In other words Kesseler syndrome does not create some sort of impassable barrier -- in the above analog imagine your risk of getting hit by a car if you stand in one place for 30 seconds - again, basically 0. It just makes collisions, over the longrun, more likely to occur between orbiting bodies. There's absolutely no risk of impairing our ability to get off Earth -- just our ability to circle around it for years in fixed orbits. And in reality, I think it's almost certain we'll eventually see a Kessler syndrome type event. The first thing two capable nations involved in an armed conflict would do is to destroy each others' satellites, resulting in a severe mutual crippling of both offensive and defensive capabilities (as well as civil chaos - imagine if GPS/comms were all taken out tomorrow!) at very low cost. So the only way we do not see a Kessler Syndrome type event is if there's literally never a significant armed conflict between any of US/Russia/China/India, and whatever other future nations develop this technology. The odds of that seem to be pretty much 0.

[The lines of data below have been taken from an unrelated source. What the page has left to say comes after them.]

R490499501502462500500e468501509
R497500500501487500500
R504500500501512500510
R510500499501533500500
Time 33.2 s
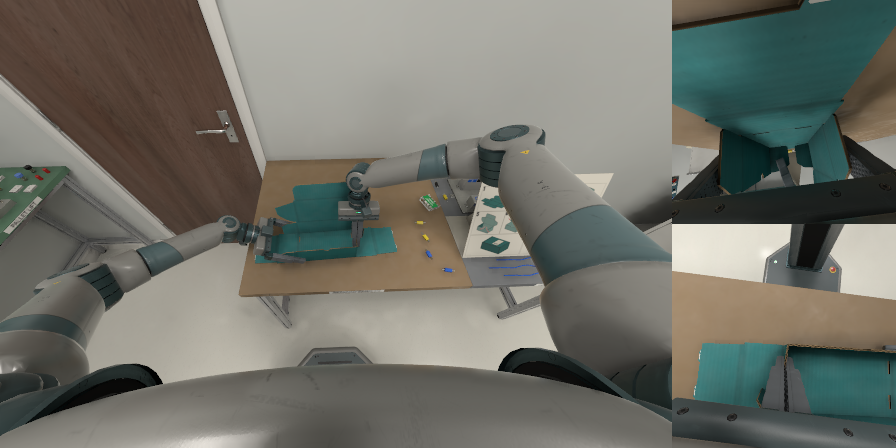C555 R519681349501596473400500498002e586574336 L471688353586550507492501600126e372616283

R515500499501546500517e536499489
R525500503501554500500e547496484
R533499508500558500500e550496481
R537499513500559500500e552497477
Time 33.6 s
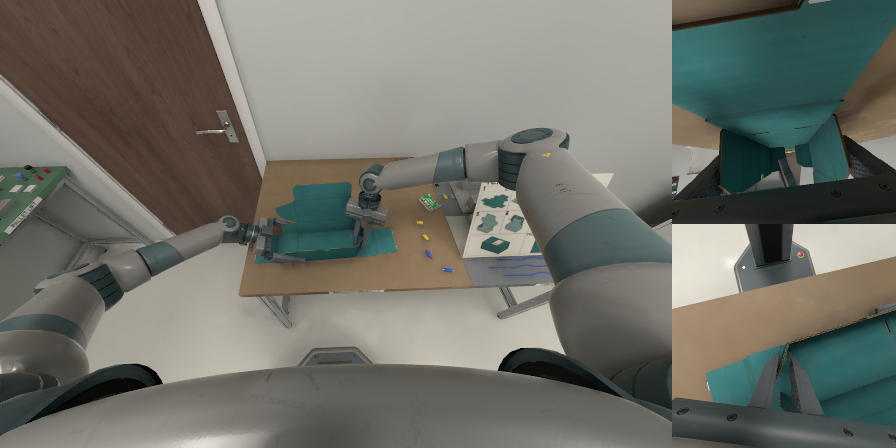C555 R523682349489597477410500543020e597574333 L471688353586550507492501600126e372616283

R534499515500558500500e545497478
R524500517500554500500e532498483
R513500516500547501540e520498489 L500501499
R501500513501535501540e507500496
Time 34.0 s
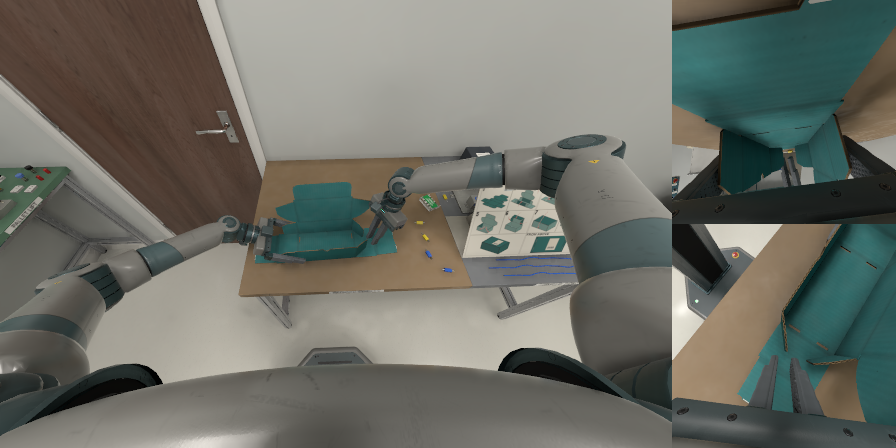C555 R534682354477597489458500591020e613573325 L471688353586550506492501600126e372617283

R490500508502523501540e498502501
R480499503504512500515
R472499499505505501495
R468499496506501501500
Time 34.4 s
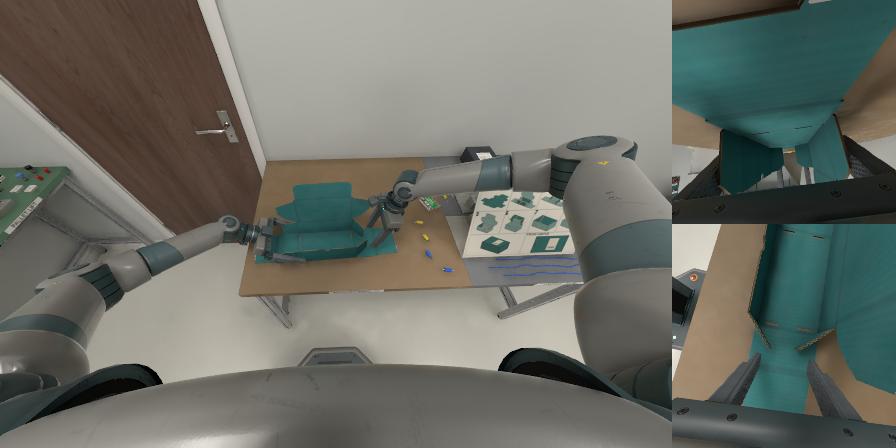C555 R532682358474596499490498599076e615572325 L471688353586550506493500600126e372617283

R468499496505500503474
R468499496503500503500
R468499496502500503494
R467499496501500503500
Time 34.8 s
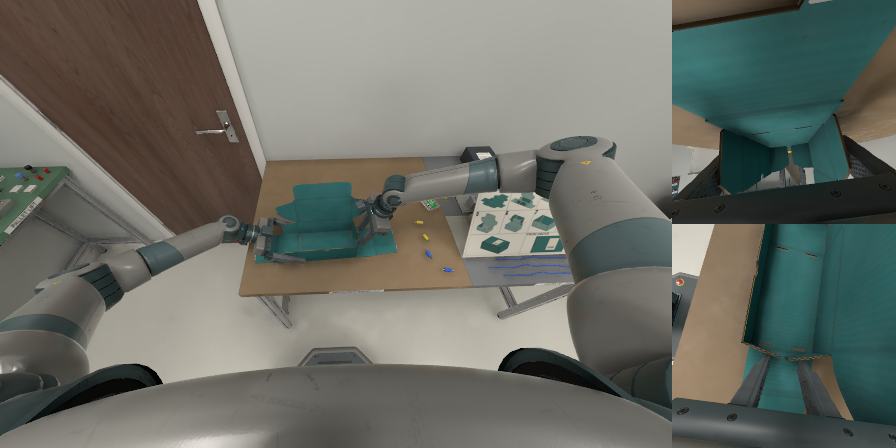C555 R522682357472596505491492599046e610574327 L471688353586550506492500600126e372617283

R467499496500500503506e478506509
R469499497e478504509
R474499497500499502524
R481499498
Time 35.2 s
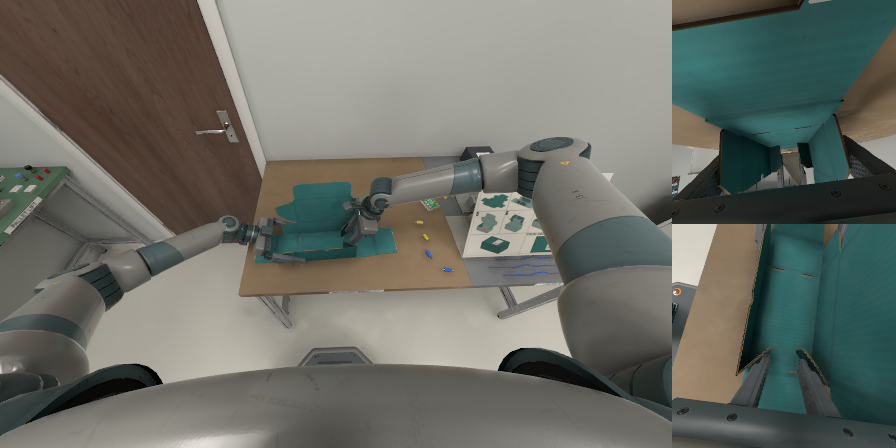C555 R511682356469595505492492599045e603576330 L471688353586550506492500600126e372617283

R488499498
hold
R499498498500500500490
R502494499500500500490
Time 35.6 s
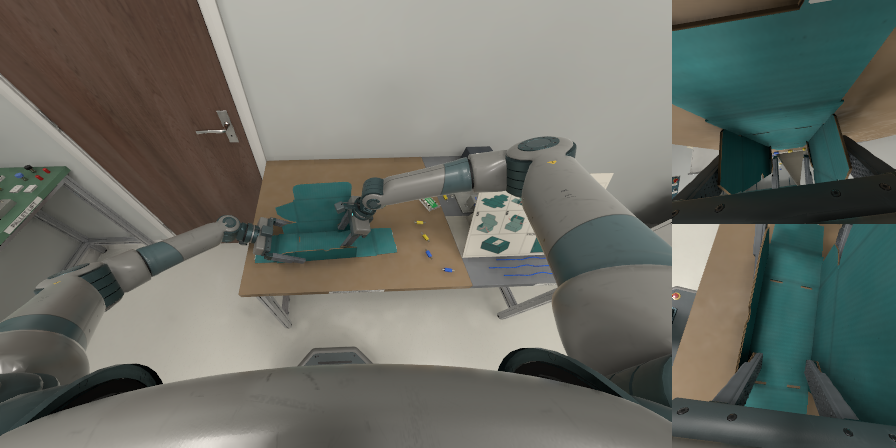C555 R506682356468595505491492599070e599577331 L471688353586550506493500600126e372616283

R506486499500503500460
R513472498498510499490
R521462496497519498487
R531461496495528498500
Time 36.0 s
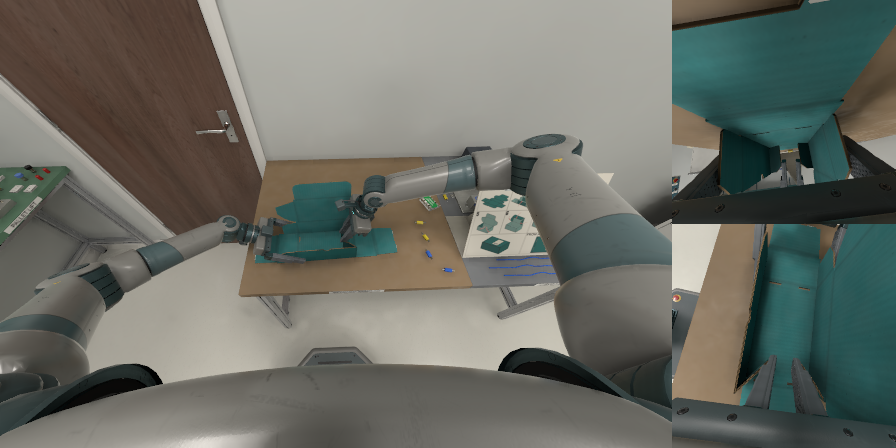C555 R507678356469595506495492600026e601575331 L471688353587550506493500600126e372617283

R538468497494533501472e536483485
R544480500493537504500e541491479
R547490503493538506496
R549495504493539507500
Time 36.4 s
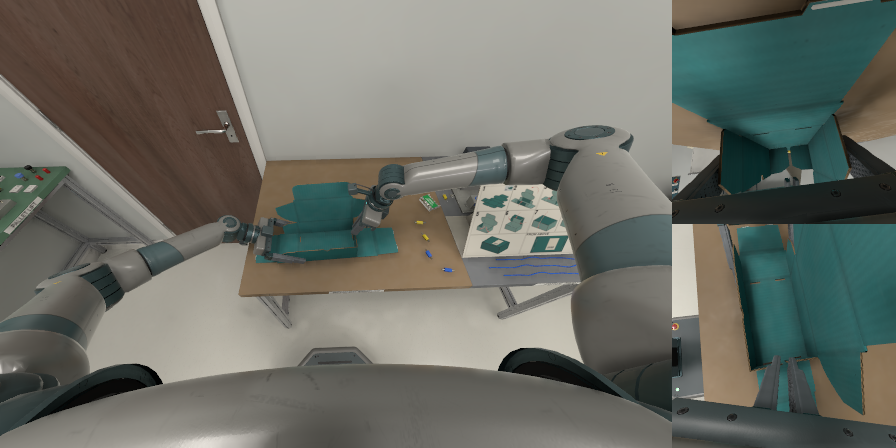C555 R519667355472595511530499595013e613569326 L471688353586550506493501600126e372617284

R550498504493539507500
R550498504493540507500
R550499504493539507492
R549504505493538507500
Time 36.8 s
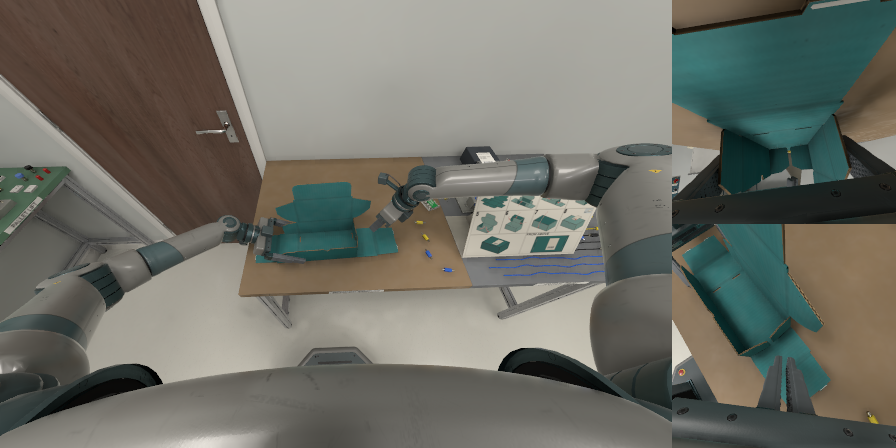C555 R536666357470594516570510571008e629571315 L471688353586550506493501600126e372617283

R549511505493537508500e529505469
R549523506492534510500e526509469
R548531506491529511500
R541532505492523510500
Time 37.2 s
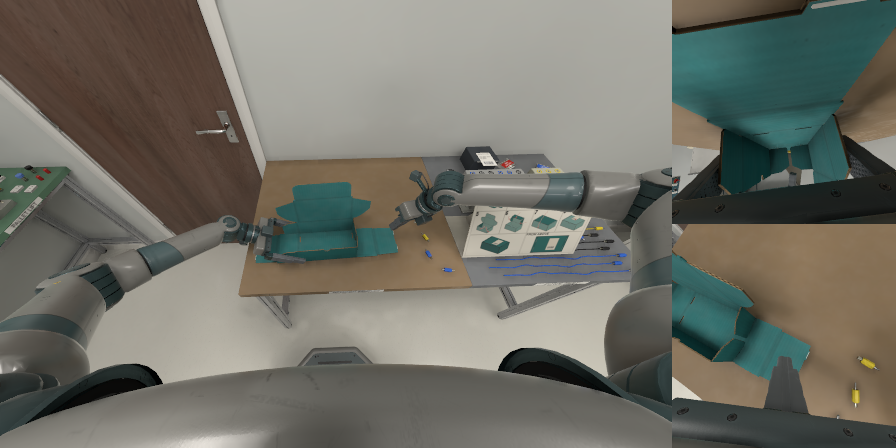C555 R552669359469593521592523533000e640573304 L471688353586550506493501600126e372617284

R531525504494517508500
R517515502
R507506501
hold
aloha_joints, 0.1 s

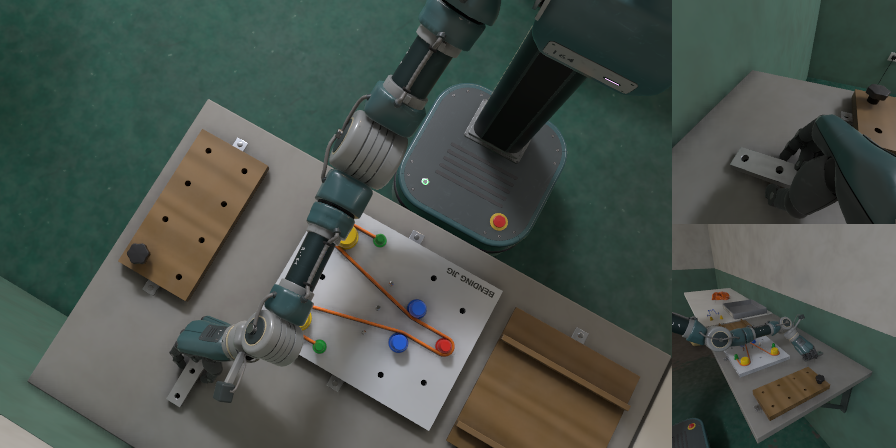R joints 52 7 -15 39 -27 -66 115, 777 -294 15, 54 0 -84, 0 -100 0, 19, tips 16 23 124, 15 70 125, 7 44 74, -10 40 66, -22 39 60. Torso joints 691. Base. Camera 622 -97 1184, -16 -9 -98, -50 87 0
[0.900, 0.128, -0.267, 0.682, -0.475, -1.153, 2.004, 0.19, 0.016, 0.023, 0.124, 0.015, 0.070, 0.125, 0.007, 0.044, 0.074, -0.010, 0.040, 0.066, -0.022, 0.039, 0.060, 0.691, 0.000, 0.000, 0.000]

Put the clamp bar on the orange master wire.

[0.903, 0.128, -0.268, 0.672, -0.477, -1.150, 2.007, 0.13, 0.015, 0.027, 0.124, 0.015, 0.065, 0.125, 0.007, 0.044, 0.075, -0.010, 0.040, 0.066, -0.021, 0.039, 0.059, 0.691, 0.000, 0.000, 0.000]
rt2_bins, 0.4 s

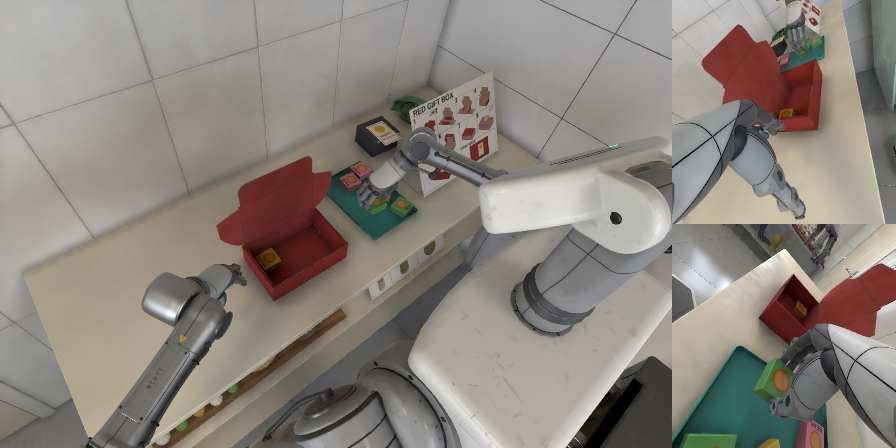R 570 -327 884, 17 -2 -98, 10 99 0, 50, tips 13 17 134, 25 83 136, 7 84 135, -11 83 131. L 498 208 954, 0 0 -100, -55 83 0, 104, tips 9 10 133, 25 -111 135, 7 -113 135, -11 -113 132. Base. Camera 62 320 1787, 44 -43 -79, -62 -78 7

What makes the Kessler scenario worse is that every collision creates dozens or hundreds more cars, increasing the probability of a subsequent collision. Through positive feedback, large classes of orbits become unusable for meaningful mission lifetimes, even if the odds were still low for an individual spacecraft to have a collision in some short time window.
I doubt that “we might be able to shoot down your satellites too” is a good deterrent. I also don’t buy that the US aimed slightly next to the targets and just accidentally destroyed satellites, no way that higher ups would be satisfied by that
The China's example is there because it puts the threat mentioned in the title into a perspective.
We definitely shouldn't destroy any satellites, but we already did. I don't see a reason not to compare them when we discuss how big is the threat.
EDIT: to those who downvote this comment, I'd love an explanation why you think I shouldn't make this comparison. As far as I know, no country destroyed more than one, so how else am I supposed to compare them?
Also, HN finds usage of “whataboutism” a cliche perpetuated by The Last Week Tonight (John Oliver).
It is whataboutism. I don’t give a shit if it was perpetuated by some TV show. What matters is that HN needs to stop comparisons and distracting the conversation to historical artifacts “oh look, US engaged in Slavery 150 years ago so it is unfair to criticize working conditions at Foxconn”.
I’ve come to accept in a pretty short time that when it comes to subject matter experts in narrow fields, especially in IT and mathematics, this site has a lot to offer. Where almost everything else is concerned it’s just Reddit with more passive aggression. The obvious solution is acceptance, and avoidance, rather than hoping that scolding or bikeshedding is going to somehow change matters.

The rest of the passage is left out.